Deploying a Machine Learning Project to AWS - Part 1
Recently, I figured out how to deploy a machine learning project written in Python to an Amazon Web Service (AWS) EC2 instance. A member of the Real Python community asked if I had created a tutorial on this. I thought it would be a great idea since this is something that students in a statistics or machine learning class may have never done before. I have received so much help from the Real Python community, Youtube channelsm, and and online tutorials that I want to give back and share my knowledge.
I’m going to assume that readers of this tutorial have already created an AWS account. When we login to AWS, the first thing we see is the AWS management console. AWS provides many different services, but to keep things simple, we will only use the EC2 service. For this tutorial, we will set up an EC2 instance that runs an Ubuntu Server 18.04 LTS.
After we click EC2, we are redirected to the EC2 console. Let’s launch a
new EC2 instance!
There are many Amazon Machine Images (AMIs) to choose from. Here,
I searched for Ubuntu and selected Ubuntu Server 18.04 LTS.
Next we need to choose an instance type. Here I just stick to the default
t2.micro instance because it is eligible for the AWS free tier. I am also
sticking to the default configuration details. Gradudate students like myself
can’t be picky about the type of cloud-hosting machine they use. Hopefully
when I become a data scientist, this will change.
Review to make sure we selected the image and machine that we wanted.
Now let’s launch our EC2 instance.
Before we can launch, we need to create a new key pair, or use an existing
one, for securely connecting to our machine via ssh. Here I will create a new
one called my-key. After clicking Download Key Pair, I get a
<my-key>.pem
file. You can name your key pair file however you like.
Note: My computer is running on Ubuntu, but MacOS also has the ssh command for remotely connecting to the EC2 instance. In Windows, there are more steps involved before you can remotely connect to an AWS instance. I can make a guide for Windows in the future, but for now please read the AWS guide for Connecting to your Linux instance from Windows using PuTTy. This will require installing an SSH client called PuTTy.
We have launched the EC2 instance! Now let’s check its status.

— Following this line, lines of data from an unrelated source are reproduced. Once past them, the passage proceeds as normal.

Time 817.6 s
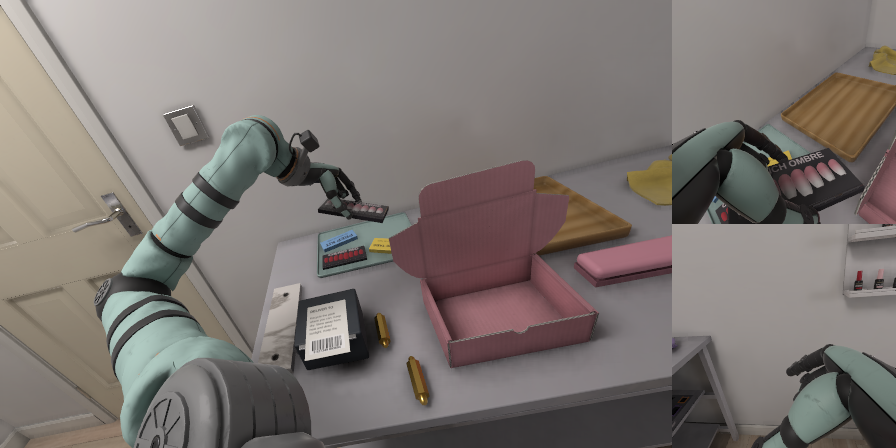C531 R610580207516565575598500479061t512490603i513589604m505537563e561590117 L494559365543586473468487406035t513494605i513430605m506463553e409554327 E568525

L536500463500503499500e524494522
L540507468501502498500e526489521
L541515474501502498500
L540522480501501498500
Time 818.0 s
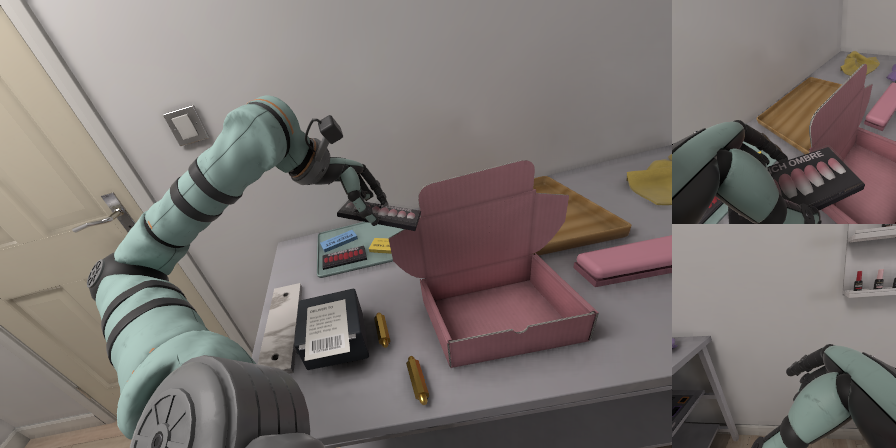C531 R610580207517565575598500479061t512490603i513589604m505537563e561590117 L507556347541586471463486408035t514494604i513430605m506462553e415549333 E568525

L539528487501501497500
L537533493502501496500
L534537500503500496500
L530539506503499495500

Here I have two EC2 instances but the one that is running is the one that
I just created. The other instance has been stopped to prevent charges from
accruing when we are not using it. Here we can find some important information
of our instance, such as its Public DNS or IPv4 address, which we will copy
in order to ssh into the instance.
Now let’s ssh into our instance. I’ve created a directory called
~/deploy-ml-to-aws and moved my my-key.pem
file from ~/Downloads
to this directory. You can call your .pem file and your working directory
whatever you want. We can ssh into our instance using the command format:
ssh -i <file_name.pem> ubuntu@<IPv4_address>.com
Here, ubuntu means we are logging in with user-level permissions instead of
root level permissions.
Oh no! We got a Permission denied (publickey)
error while trying to ssh
into the instance. Time to use Google Search and Stackoverflow.
A quick Google Search of AWS pem file Permissions denied (publickey)

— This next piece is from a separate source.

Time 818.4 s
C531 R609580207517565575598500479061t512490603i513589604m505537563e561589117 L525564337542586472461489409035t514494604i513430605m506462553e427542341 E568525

gets us the following article on Stackoverflow.
I modify the permissions of my-key.pem
to 600, which means that only the
user/owner of the computer can read and write this to this .pem file, but
not execute it. Groups and others cannot do anything to the .pem file.
For an explanation of the difference between sudo apt-get update
versus
sudo apt-get upgrade
, check out this article on Stackoverflow.
We run the two commands in the order below to get system-level software that
Ubuntu 18.04 needs.
sudo apt-get update
sudo apt-get upgrade
Once the EC2 instance running Ubuntu Server 18.04 LTS has finished
upgrading, we can check its Python version. Here, it has Python 3.6.9 as
the default Python. Note that if we were using Ubuntu 16.04 LTS, the
default python
would be version 2.7.12. I am writing this as of
June 2020. The default versions of Python may change in the future.
Once we have confirmed a default version Python 3.6 or later, we can exit.
This concludes the first tutorial on the series. We have successfully created
an EC2 instance with a Ubuntu Server 18.04 LTS image. Next time we will
create a Git repository and clone it to AWS.